Il sorrisetto furbo del Demone svanì, lasciando posto ad una cieca furia. Se fosse stato di carne ed ossa ne sarei stata terrorizzata, e anche in quello stato la sua energia ebbe un picco altissimo e mi bruciò la pelle.

Cel si schiantò su di lui e cozzò la testa sul suolo, facendo cadere anche me. Si rialzò e provò a tirargli dei pugni e Moraax restò fermo, senza sentire niente. Alla fine Cel frignò amareggiata e se ne andò.

Il Demone mi guardò rialzarmi da sola e simbolicamente mi porse una mano. «Una maledizione è pur sempre un incantesimo e anche il più solido rimane un'illusione. Un ombrello magico può ripararti dalla pioggia, così come l'oro rimane tale nelle mani di un mago. So cosa è successo alla tua razza. Tua sorella è rimasta per difesa. Sai bene come togliere l'incantesimo, mia cara, solo che forse non vuoi farlo.»

Le mie guance si tinsero di rosso e iniziai a fumare di collera.
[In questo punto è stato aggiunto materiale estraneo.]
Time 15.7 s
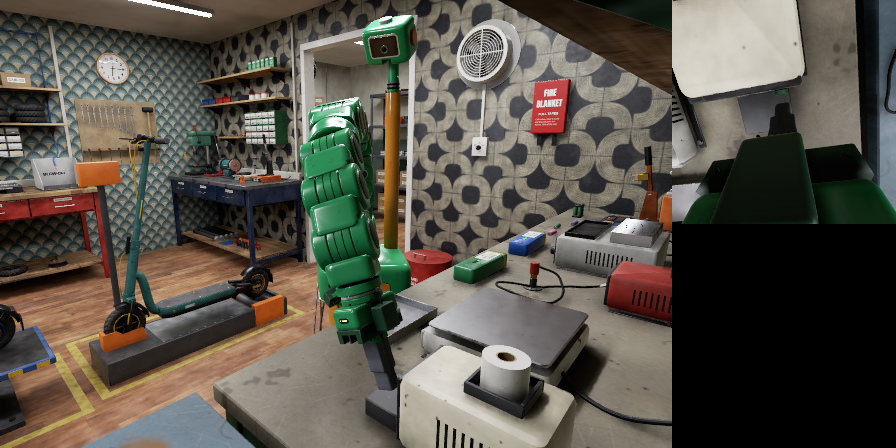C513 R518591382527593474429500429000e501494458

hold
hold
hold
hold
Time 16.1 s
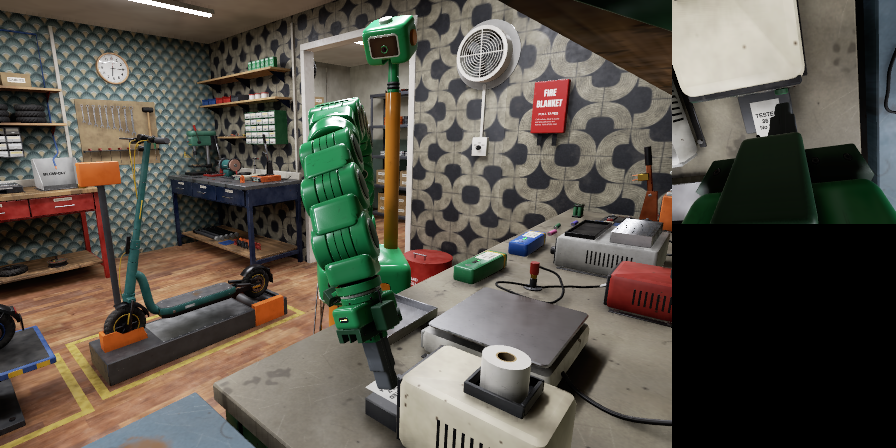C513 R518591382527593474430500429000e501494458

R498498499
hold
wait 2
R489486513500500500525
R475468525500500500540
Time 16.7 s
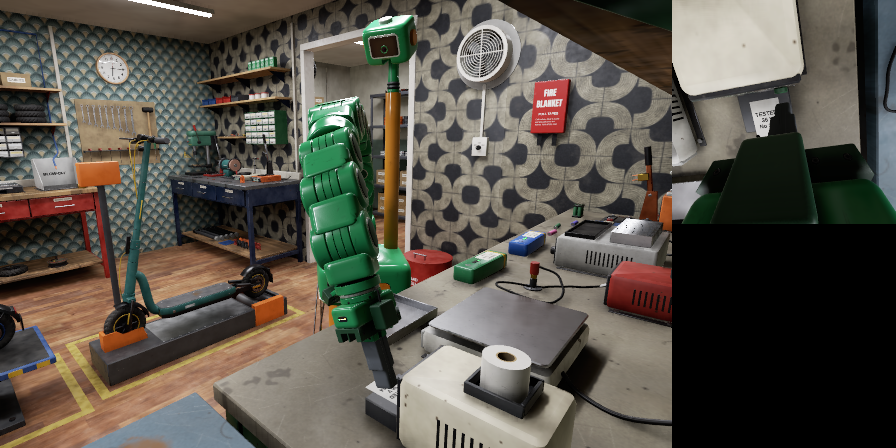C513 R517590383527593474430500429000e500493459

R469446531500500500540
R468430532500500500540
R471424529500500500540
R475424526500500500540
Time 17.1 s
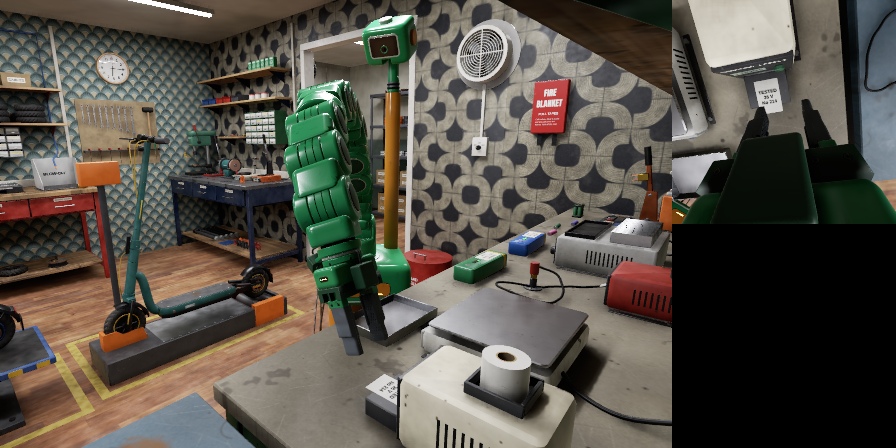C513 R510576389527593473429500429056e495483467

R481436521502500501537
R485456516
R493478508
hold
Avevo condannato mia sorella a quella vita orrida ed era mio compito ristabilire l'ordine. Avrei fatto qualsiasi cosa per lei se avessi saputo come annullare la maledizione.

«Sai qualcosa riguardo ai piani dell'Esercito? C'è stato uno scontro nella brughiera, è possibile ce ne sia un altro in futuro.» Moraax inclinò il capo e mi sorrise. Mi incavolai. «Non hai le risposte che cerco. Grazie per avermi preso in giro. È stato un piacere conoscerti, Moraax, ma addio. Spero troverai un pazzo a cui eviterai la sorte di farlo finire nelle fauci del kelpie. Buona fortuna con la tua maledizione.»

Mi seguì fino a metà strada, quando la foresta terminò e gli alberi si trasformarono di nuovo in grano dolce, dorato. Era scesa la notte. Moraax si impigliò a qualcosa di invisibile e venne sbalzato indietro, in catene, mentre Cel camminò al mio fianco fischiando.